This is one of the best recipes for roast that I’ve ever made. The original recipe was a little simpler and didn’t include red wine. This could be considered comfort food, but it’s definitely elegant enough to serve for special dinners. It’s fantastic with mashed horseradish potatoes, or parsnip puree and a salad made of bitter greens.
4 lb. chuck arm roast
flour, salt and pepper for dredging
3 Tablespoons real butter
2 Tablespoons extra virgin olive oil
10 cloves garlic, peeled and halved
1 sweet onion, thinly sliced
8-16 oz. baby bella mushrooms, washed and quartered
1 and 1/2 cups STRONG coffee
1 cup dry red wine
salt and pepper to taste
Blot fresh or thawed roast with paper towels. Dredge in a mixture of flour salt and pepper. Place butter and oil in a skillet over medium-high heat. When the butter and oil are hot, but not smoking, place the roast in the skillet. Brown on each side for 3 minutes per side. Place in a roasting pan that has been lined with aluminum foil, with excess foil hanging over the sides of pan for wrapping the roast. With a small, sharp knife make 20 little slits in the top of the roast, as evenly spaced as possible. Place a half garlic clove in each of the slits. Brown the mushrooms and onion in the pan with the butter, oil and beef drippings. Cook until mushrooms have reabsorbed their juice and onions are slightly browned and transparent. Pour the coffee and wine over the roast, followed by the onion and mushroom mixture. Salt and pepper well. Add a bit of onion powder and nutmeg along with the salt and pepper (approximately 1/4 teaspoon each.) Wrap roast, cover with roasting pan lid and cook at 350 for 2-3 hours or until a meat thermometer reads 160 when inserted in center of roast.

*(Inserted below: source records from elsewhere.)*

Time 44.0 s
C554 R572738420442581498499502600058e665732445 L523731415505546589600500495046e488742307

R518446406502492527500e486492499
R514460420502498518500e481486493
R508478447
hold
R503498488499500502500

When roast is done you can either leave the pan drippings thin and make hot roast beef sandwiches, using the juices as “Au Jus,” or you could thicken the juices with a roux over medium heat, using a whisk to keep the gravy from clumping. The thicker gravy is a good accompaniment to mashed potatoes or other root vegetables.
~ Easy Crock Pot Coffee Roast ~
4 lb. beef chuck arm roast
1/2 teaspoon seasoned salt
1/2 teaspoon freshly ground black pepper
1 teaspoon onion powder
a head of garlic, separated, cloves peeled
1 and 1/2 cups hot, strong, brewed coffee
1/2 cup beef broth or stock, room temperature or cold
2 Tablespoons cornstrch
Place roast in slow cooker. Using a sharp knife, make deep slits all over roast and put a peeled garlic clove in each. Sprinkle seasoned salt, pepper, and onion powder on roast. Pour coffee over top. Cover and cook on LOW for 6 to 8 hours, or until falling apart and tender. Remove roast from slow cooker when it’s done and cover it to keep it warm and moist. Turn slow cooker to HIGH. Combine broth and cornstarch using a wire whisk. Whisk starch mixture into the drippings in the Crock Pot. Mix well. Cover and allow mixture to simmer and thicken, whisking occasionally, approximately 10 to 15 minutes. (This step can also be done in a large saucepan on top of the stove if you’re in a hurry.) Spoon coffee gravy over roast. Serve with mashed potatoes!